"Tapi kamu juga berhak atas raga ini."
"Tidak lagi. Kini, itu milikmu seutuhnya. Aku akan tetap tinggal di sini."
"Tapi..."
"Jangan pernah kembali di tempat kosong dan dingin seperti ini. Kaumasih punya detak jantung itu. Kehangatan juga masih menjalar di tubuhmu. Aku hanya mayat."
"Apakah ini semua salahku?" Suaraku tercekat.
Ia menggeleng, "kausudah melakukan hal yang benar. Kaumemang harus membunuhku. Jika tidak, maka dosa-dosaku akan terus menerus mengalir dalam darahmu dan menjadi pemicu saat kaumenginginkan kematian."
Tidak! Sekarang dadaku terasa seperti mau meledak. Aku tidak ingin kehilangan gadis itu. Dia adalah bagian dari raga ini, aku tidak ingin membunuhnya lagi.
Aku menatapnya lamat-lamat, sembari menggeleng kuat.
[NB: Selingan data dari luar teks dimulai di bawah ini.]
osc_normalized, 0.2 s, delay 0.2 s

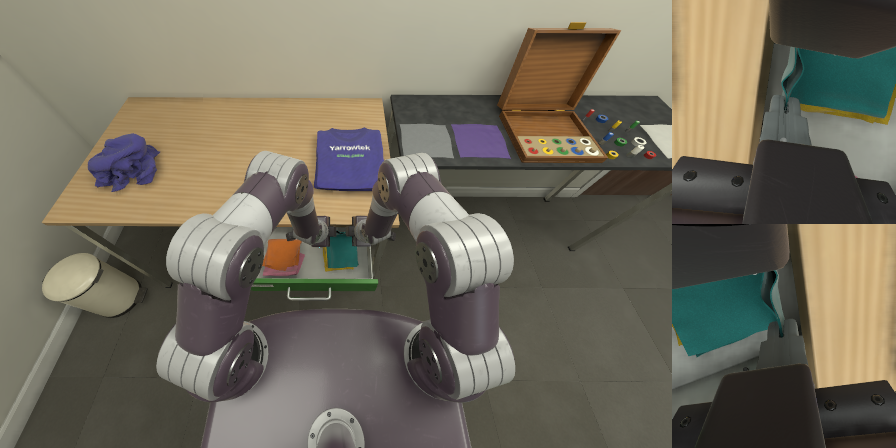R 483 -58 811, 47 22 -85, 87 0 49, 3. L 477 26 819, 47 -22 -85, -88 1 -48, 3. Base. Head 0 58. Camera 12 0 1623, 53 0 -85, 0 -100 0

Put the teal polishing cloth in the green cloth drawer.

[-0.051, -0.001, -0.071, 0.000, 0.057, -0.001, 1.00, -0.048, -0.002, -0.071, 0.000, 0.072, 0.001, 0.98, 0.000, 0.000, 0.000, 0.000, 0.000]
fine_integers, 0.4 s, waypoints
Kini tangannya angun meletakkan mahkota kecil yang sedari tadi tergeletak ke atas kepalanya. Ia kembali menampilkan senyum duka itu.
"Tidak! Bukan ini yang kumau. Bukankah harusnya kita mati bersama hari ini?" Tubuhku bergetar hebat.
"Aku siap." Suaranya kini terdengar memilukan.
Tidak! Aku sangat tidak ingin melakukannya, tapi lagi-lagi batu ini sudah berada di genggamanku. Aku menatap wajahnya lagi, dia mengangguk.
Baiklah. Aku mengerti. Dengan tangan gemetar ini aku mulai mengangkat batu ini dan mengeluarkan semua tangis yang ada.